Herkesin her hakkı sınırsız formda kullanabileceği kanısının “temel haklar kuramı“na alışılmamış olduğu belirtilen iddianamede, şu tespitler yer aldı:
“Din ve ibadet hürriyeti, anayasanın 24. unsurunda ve Avrupa İnsan Hakları Mukavelesi’nin 9. hususunda teminat altına alınan temel bir hak ve hürriyettir. İbadet yerlerine anayasal bir hak ve hürriyet olan din ve ibadet hürriyetinin muhafaza şemsiyesinde gelen birisi, bu hak ve hürriyetin bir gereği olarak ibadette bulunma hakkına sahiptir. Öteki yandan şüphelilerin savunmalarında argüman ettikleri biçimde sanatsal gayelerle mescitte fotoğraf çekmek isteyen birisi de söz özgürlüğü hakkını kullanmaktadır. Her iki hak ve hürriyet de anayasa ve Avrupa İnsan Hakları Mukavelesi ile garanti altına alınan hak ve hürriyetlerdir. Şu halde bu hak ve özgürlüklerin kullanımında adil istikrar nasıl sağlanacaktır? Tabir özgürlüğünün buradaki hududu nedir, hakkın kullanımı nasıl mümkün olabilecektir? Sanatsal mülahazalarla tabir özgürlüğünü kullandığını sav eden fakat ibadet yerlerinin dini kural, yöntem, temel ve ritüellerine uymayan birinin bu durumda oraya ibadet hürriyetini kullanmak üzere gelen kimselerin hak ve hürriyetini, ayrıyeten o ibadet yeri için belirlenen normları ihlal etmiş olacağı açıktır.”
HAPİS CEZASI TALEP EDİLDİ
Somut olayda şüpheliler Kısa ve Cebeci’nin Kocatepe Mescidi’nde fotoğraf çekimi için cami yetkililerinden, Ankara Müftülüğünden ve Diyanet İşleri Başkanlığından rastgele bir müsaade alınmadığı belirtilen iddianamede, “Fotoğrafçılık ve gibisi kültür ve sanat etkinlikleriyle ülkede kültürün ve sanatın yaygınlaşması, demokratik toplum nizamına olumlu istikamette katkılar sağlayan araçlar olup tabir özgürlüğünün kullanımının en bariz göstergelerini oluştururlar. Fakat sanat ismi altında halkın bir bölümünün benimsediği dini pahaların aşağılanması, fotoğrafçılık ismi altında dini bedellerin özüyle bağdaşmayacak halde bir meta olarak camii üzere dini bedellerin aşağılama aracı olarak kullanılması kabul edilemez ve bu durum söz özgürlüğünün muhafaza şemsiyesinden yararlanamaz” sözleri kullanıldı.

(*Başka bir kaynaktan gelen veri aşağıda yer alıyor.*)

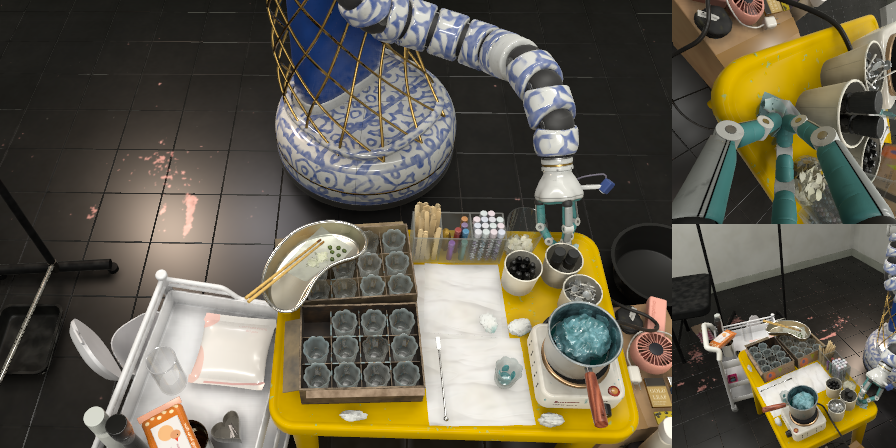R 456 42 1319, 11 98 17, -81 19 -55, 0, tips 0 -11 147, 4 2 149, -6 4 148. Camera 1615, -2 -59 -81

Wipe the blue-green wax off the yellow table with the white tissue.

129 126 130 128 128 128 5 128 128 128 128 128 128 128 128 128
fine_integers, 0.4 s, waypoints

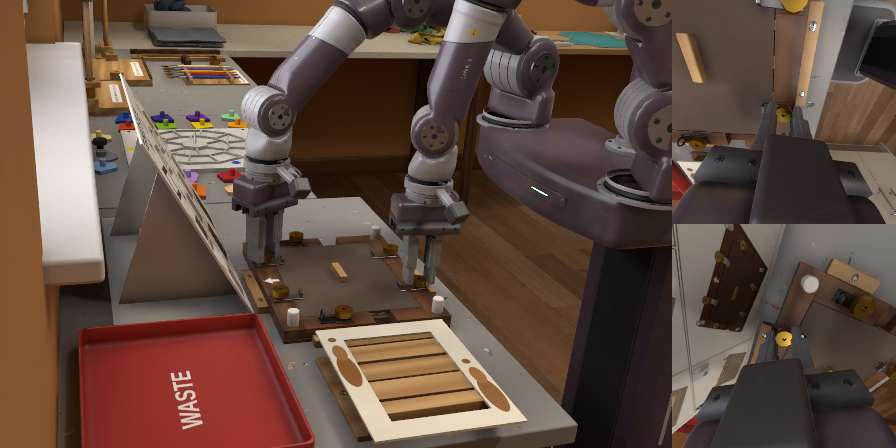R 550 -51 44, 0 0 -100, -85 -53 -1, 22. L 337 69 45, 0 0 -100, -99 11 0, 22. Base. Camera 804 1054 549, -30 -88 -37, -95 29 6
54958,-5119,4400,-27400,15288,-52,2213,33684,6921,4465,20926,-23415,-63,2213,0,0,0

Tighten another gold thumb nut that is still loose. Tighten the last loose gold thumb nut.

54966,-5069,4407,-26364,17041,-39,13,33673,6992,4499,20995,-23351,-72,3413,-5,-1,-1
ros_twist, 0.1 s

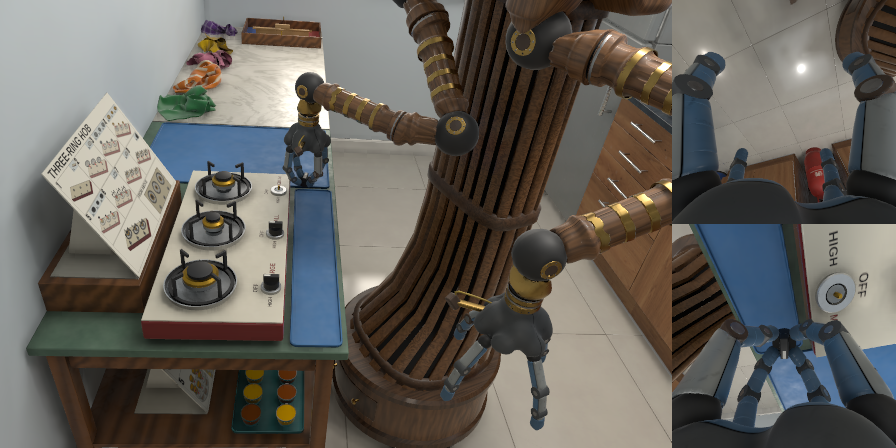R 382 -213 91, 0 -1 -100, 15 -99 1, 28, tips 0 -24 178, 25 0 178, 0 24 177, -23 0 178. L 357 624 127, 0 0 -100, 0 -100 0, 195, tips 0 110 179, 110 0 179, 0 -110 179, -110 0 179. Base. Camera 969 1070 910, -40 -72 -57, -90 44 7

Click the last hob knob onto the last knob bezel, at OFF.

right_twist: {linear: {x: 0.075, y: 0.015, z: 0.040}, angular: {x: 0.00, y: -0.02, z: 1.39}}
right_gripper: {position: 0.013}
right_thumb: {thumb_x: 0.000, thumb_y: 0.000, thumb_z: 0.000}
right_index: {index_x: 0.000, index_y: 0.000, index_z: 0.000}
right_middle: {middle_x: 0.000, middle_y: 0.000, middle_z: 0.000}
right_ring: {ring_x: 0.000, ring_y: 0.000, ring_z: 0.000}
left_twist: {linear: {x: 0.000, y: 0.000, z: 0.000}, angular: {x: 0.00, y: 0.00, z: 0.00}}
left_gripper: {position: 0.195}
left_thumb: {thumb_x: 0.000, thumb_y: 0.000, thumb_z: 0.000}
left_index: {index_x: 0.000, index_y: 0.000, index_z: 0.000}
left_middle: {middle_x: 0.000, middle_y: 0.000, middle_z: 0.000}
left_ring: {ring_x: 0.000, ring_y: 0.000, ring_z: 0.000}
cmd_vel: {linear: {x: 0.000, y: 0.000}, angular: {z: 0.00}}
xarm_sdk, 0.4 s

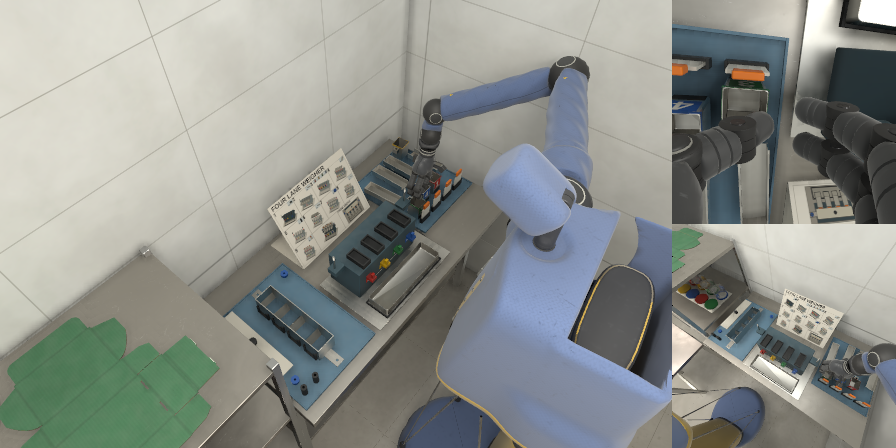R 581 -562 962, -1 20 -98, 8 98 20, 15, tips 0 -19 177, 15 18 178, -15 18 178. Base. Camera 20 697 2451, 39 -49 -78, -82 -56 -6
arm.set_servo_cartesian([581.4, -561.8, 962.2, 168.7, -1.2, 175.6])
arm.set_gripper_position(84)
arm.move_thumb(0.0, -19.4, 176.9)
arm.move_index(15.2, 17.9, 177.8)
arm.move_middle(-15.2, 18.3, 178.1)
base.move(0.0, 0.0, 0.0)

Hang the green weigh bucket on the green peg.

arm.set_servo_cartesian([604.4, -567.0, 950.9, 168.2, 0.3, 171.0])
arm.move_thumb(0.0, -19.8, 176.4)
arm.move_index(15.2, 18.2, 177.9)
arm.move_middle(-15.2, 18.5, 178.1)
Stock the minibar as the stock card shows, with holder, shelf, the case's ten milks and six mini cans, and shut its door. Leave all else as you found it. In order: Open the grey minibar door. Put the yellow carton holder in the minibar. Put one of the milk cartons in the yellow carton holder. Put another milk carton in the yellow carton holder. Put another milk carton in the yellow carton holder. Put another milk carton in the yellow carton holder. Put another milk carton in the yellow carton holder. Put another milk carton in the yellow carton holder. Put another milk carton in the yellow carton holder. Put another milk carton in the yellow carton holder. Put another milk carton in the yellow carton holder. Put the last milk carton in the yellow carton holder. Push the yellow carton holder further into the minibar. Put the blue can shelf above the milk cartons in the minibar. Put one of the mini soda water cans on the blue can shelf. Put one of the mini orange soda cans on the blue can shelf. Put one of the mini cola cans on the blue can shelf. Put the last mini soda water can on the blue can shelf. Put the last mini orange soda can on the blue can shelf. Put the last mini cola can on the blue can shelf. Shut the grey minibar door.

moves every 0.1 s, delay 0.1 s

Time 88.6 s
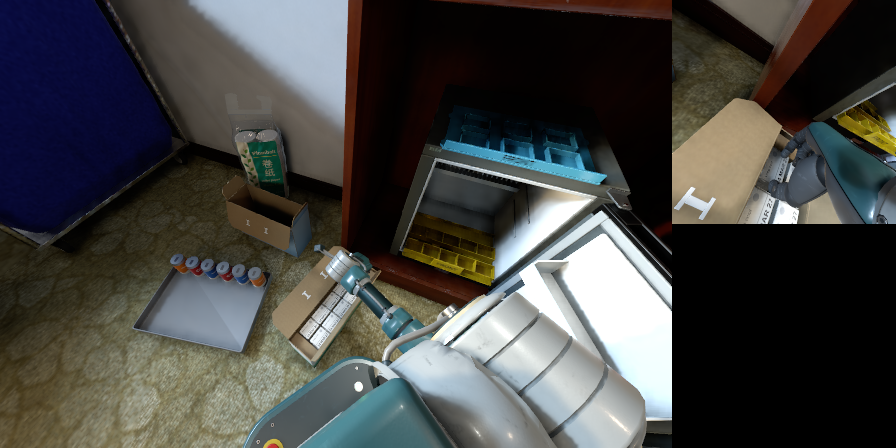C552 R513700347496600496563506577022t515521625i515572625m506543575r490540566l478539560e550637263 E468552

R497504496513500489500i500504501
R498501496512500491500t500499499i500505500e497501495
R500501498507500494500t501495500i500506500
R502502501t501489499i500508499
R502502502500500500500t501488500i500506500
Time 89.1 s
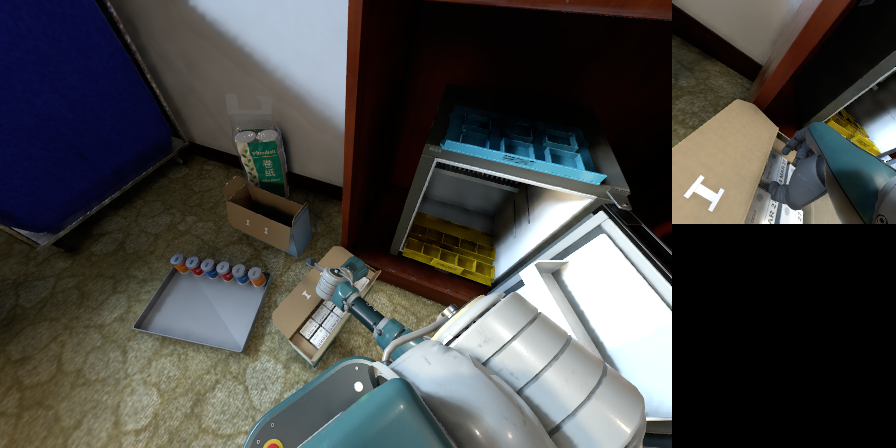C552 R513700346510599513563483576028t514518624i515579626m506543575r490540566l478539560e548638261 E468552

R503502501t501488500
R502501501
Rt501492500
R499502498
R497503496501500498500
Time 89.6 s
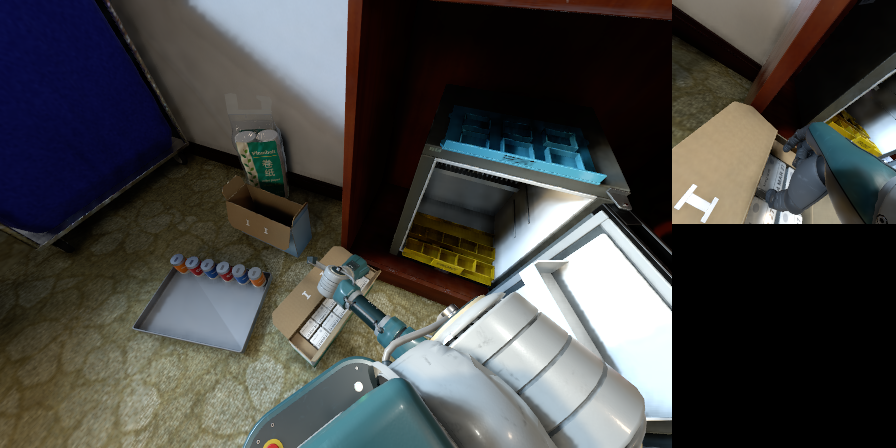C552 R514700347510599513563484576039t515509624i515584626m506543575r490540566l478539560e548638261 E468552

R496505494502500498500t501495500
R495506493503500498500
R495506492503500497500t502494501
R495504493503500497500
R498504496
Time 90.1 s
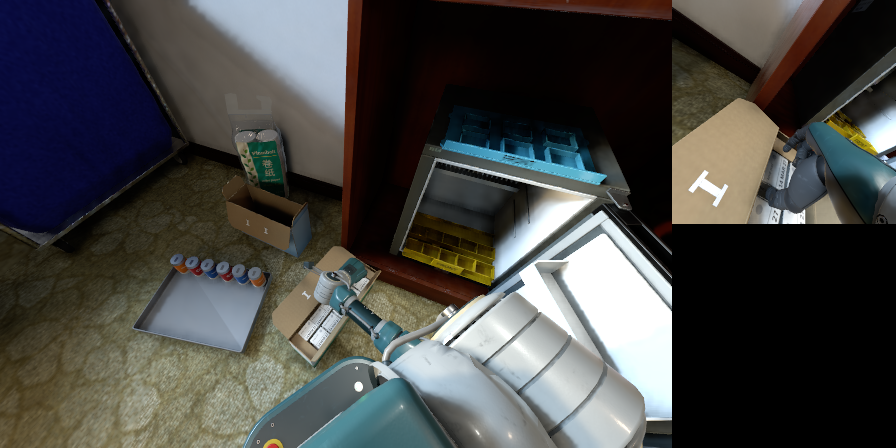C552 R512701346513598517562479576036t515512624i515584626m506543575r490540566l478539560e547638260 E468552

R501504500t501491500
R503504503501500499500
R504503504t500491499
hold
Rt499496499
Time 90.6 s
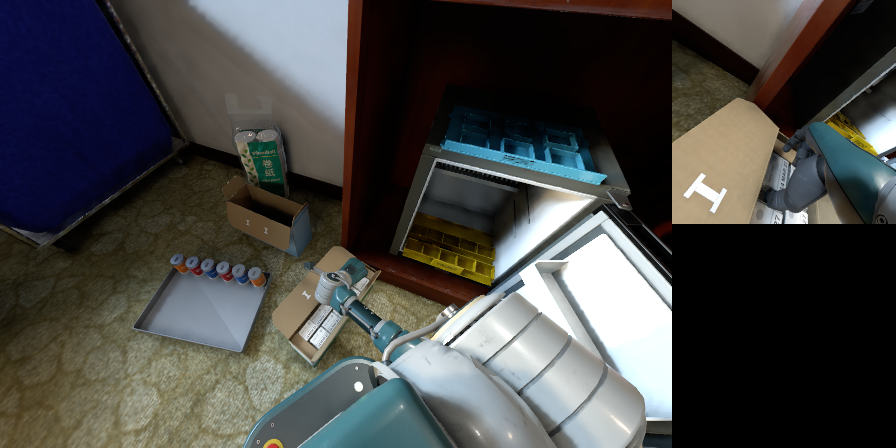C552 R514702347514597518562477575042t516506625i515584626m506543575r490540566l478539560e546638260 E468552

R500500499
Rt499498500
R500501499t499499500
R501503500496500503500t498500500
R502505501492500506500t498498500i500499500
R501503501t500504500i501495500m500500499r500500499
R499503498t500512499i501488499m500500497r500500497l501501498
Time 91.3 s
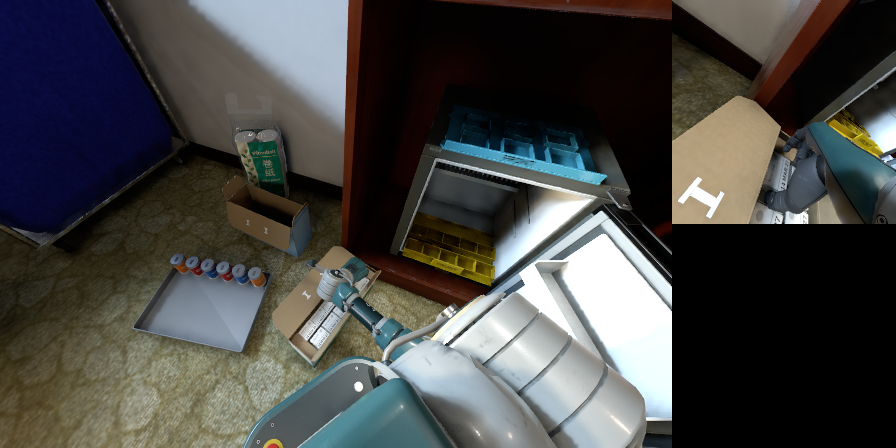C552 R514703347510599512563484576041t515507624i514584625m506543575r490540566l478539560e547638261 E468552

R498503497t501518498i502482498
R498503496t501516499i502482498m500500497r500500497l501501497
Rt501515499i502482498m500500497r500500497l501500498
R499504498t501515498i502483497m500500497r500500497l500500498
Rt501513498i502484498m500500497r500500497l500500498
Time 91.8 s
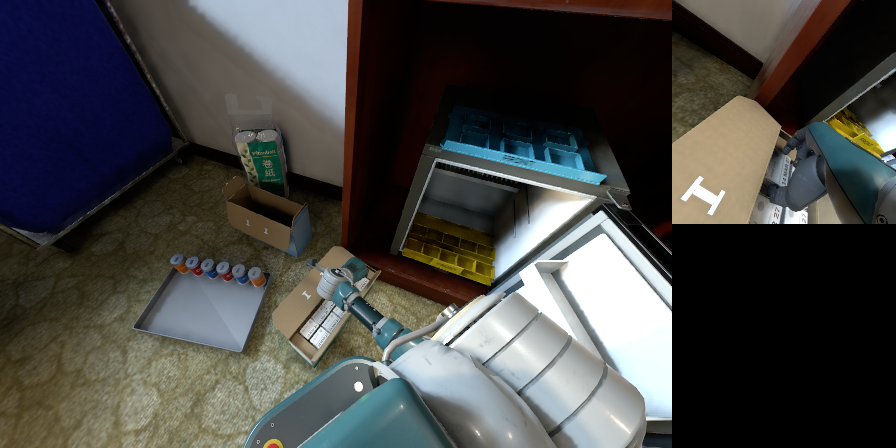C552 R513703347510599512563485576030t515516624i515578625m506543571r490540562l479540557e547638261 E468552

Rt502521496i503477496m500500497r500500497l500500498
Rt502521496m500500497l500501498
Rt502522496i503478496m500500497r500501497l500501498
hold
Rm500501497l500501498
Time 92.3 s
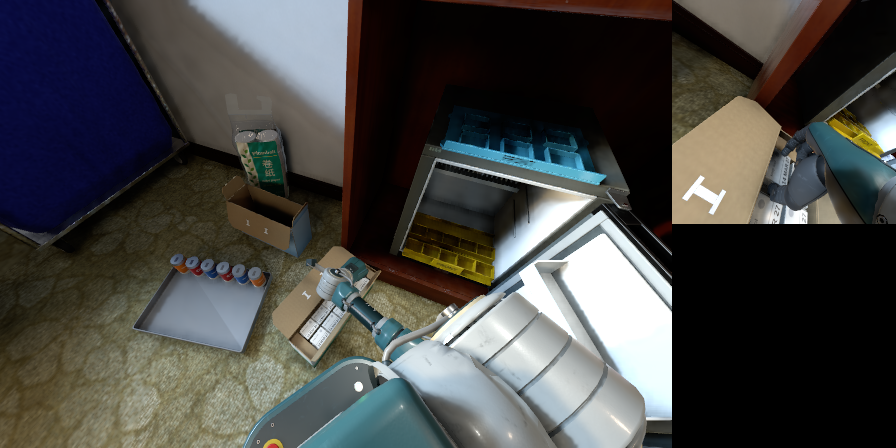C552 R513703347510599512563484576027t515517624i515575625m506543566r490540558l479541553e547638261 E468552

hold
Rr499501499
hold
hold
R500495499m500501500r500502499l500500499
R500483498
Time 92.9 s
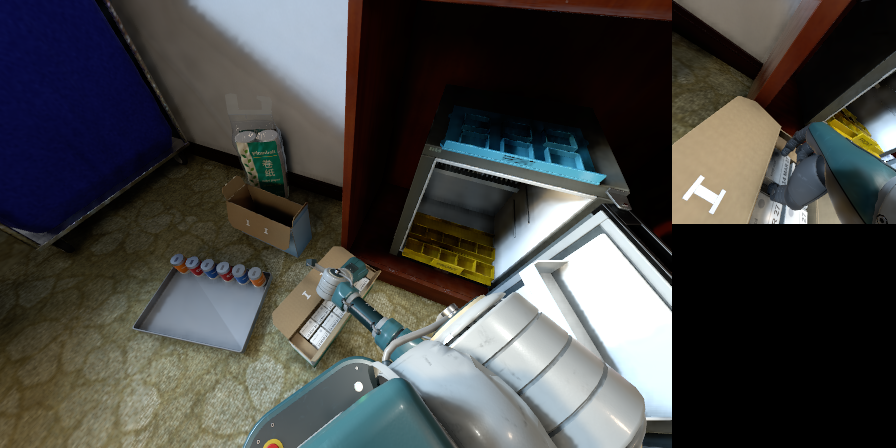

İddianamede, Bilal Kısa tarafından Ezgi Cebeci’ye ilişkin çekilen ve toplumsal medyada yayımlanan fotoğraflarda Kocatepe Mescidi, cami içindeki ve dışındaki kısımlar, kısımlar, mescide ve İslamiyet’e ilişkin sembol, paha, işaret, form ve ritüeller kullanıldığı, Cebeci’nin bedeninin birtakım kısımlarının İslamiyet’in tesettür ve cami adabına ait kuralları ile bağdaşmayacak biçimde açık olduğu belirtilerek, şüphelilerin “halkın bir bölümünün benimsediği dini kıymetleri alenen aşağılama” hatasından 9’ar aydan 1 yıl 6’şar aya kadar mahpusla cezalandırılmaları istendi.